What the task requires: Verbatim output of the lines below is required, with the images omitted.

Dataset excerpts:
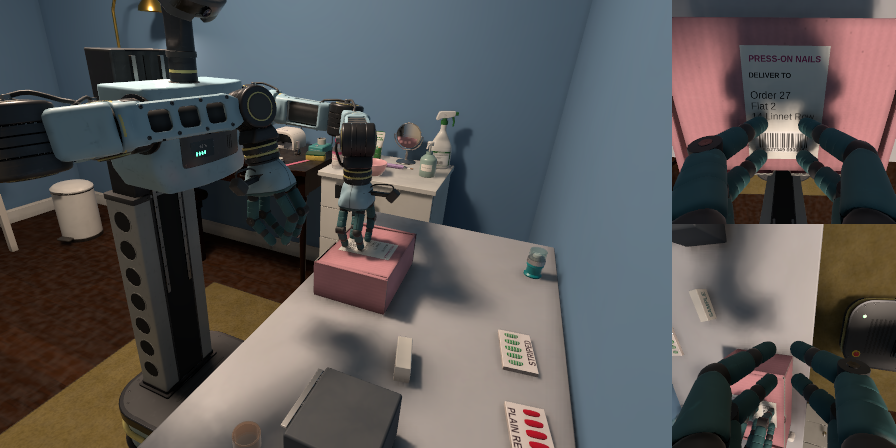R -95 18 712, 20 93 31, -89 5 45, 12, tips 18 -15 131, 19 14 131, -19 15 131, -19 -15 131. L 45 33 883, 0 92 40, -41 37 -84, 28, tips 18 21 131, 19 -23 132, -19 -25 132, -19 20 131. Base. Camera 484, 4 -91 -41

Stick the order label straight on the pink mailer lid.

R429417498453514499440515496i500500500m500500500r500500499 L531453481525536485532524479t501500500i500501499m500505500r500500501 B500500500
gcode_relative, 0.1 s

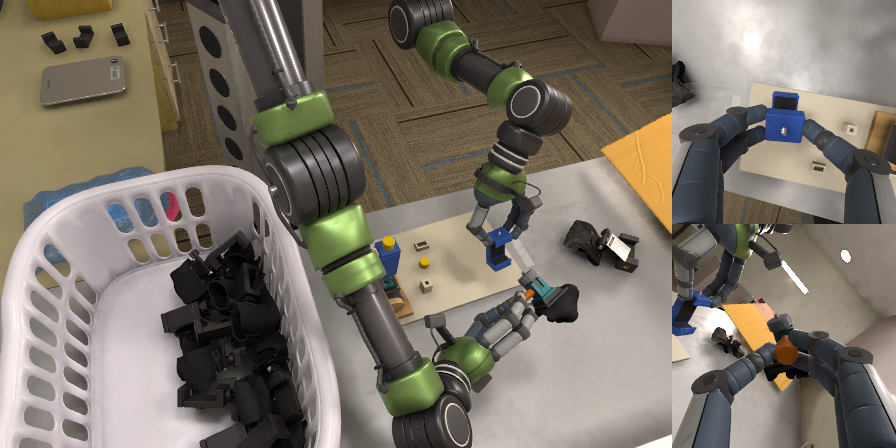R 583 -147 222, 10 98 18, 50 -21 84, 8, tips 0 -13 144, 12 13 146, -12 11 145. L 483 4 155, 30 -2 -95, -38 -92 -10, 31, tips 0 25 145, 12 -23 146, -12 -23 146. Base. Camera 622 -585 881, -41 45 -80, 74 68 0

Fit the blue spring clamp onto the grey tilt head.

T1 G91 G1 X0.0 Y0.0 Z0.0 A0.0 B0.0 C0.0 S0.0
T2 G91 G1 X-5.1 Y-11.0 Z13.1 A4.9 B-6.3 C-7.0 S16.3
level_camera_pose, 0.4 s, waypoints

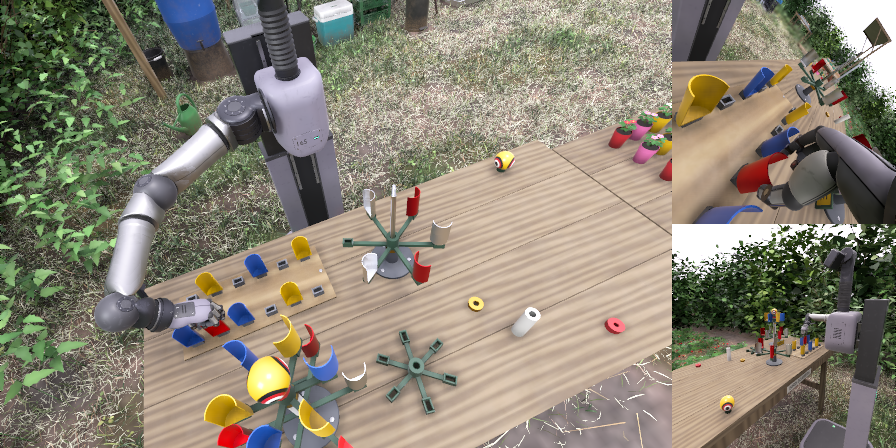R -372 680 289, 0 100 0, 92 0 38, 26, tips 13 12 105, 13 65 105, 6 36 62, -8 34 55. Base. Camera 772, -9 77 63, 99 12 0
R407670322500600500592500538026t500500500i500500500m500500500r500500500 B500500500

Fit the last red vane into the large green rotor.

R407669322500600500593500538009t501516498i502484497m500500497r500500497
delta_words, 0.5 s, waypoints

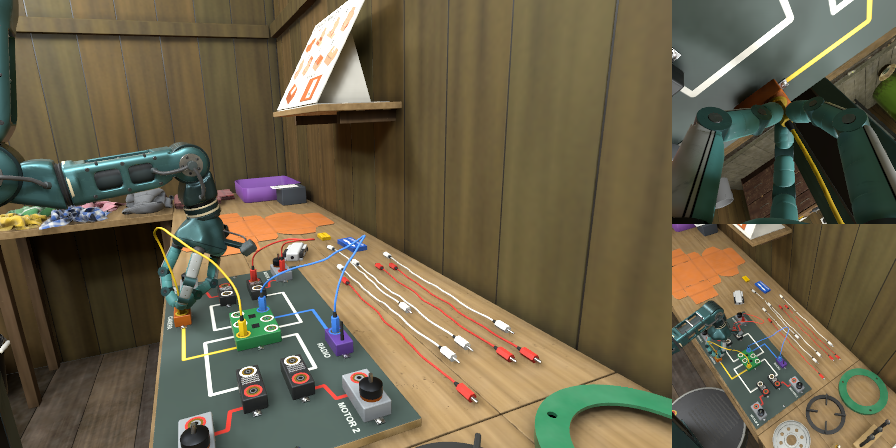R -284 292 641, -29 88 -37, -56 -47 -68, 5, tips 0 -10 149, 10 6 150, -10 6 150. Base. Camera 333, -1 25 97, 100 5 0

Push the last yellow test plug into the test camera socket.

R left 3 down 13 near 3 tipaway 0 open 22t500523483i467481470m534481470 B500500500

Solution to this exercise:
R -95 18 712, 20 93 31, -89 5 45, 12, tips 18 -15 131, 19 14 131, -19 15 131, -19 -15 131. L 45 33 883, 0 92 40, -41 37 -84, 28, tips 18 21 131, 19 -23 132, -19 -25 132, -19 20 131. Base. Camera 484, 4 -91 -41

Stick the order label straight on the pink mailer lid.

R429417498453514499440515496i500500500m500500500r500500499 L531453481525536485532524479t501500500i500501499m500505500r500500501 B500500500
gcode_relative, 0.1 s

R 583 -147 222, 10 98 18, 50 -21 84, 8, tips 0 -13 144, 12 13 146, -12 11 145. L 483 4 155, 30 -2 -95, -38 -92 -10, 31, tips 0 25 145, 12 -23 146, -12 -23 146. Base. Camera 622 -585 881, -41 45 -80, 74 68 0

Fit the blue spring clamp onto the grey tilt head.

T1 G91 G1 X0.0 Y0.0 Z0.0 A0.0 B0.0 C0.0 S0.0
T2 G91 G1 X-5.1 Y-11.0 Z13.1 A4.9 B-6.3 C-7.0 S16.3
level_camera_pose, 0.4 s, waypoints

R -372 680 289, 0 100 0, 92 0 38, 26, tips 13 12 105, 13 65 105, 6 36 62, -8 34 55. Base. Camera 772, -9 77 63, 99 12 0
R407670322500600500592500538026t500500500i500500500m500500500r500500500 B500500500

Fit the last red vane into the large green rotor.

R407669322500600500593500538009t501516498i502484497m500500497r500500497
delta_words, 0.5 s, waypoints

R -284 292 641, -29 88 -37, -56 -47 -68, 5, tips 0 -10 149, 10 6 150, -10 6 150. Base. Camera 333, -1 25 97, 100 5 0

Push the last yellow test plug into the test camera socket.

R left 3 down 13 near 3 tipaway 0 open 22t500523483i467481470m534481470 B500500500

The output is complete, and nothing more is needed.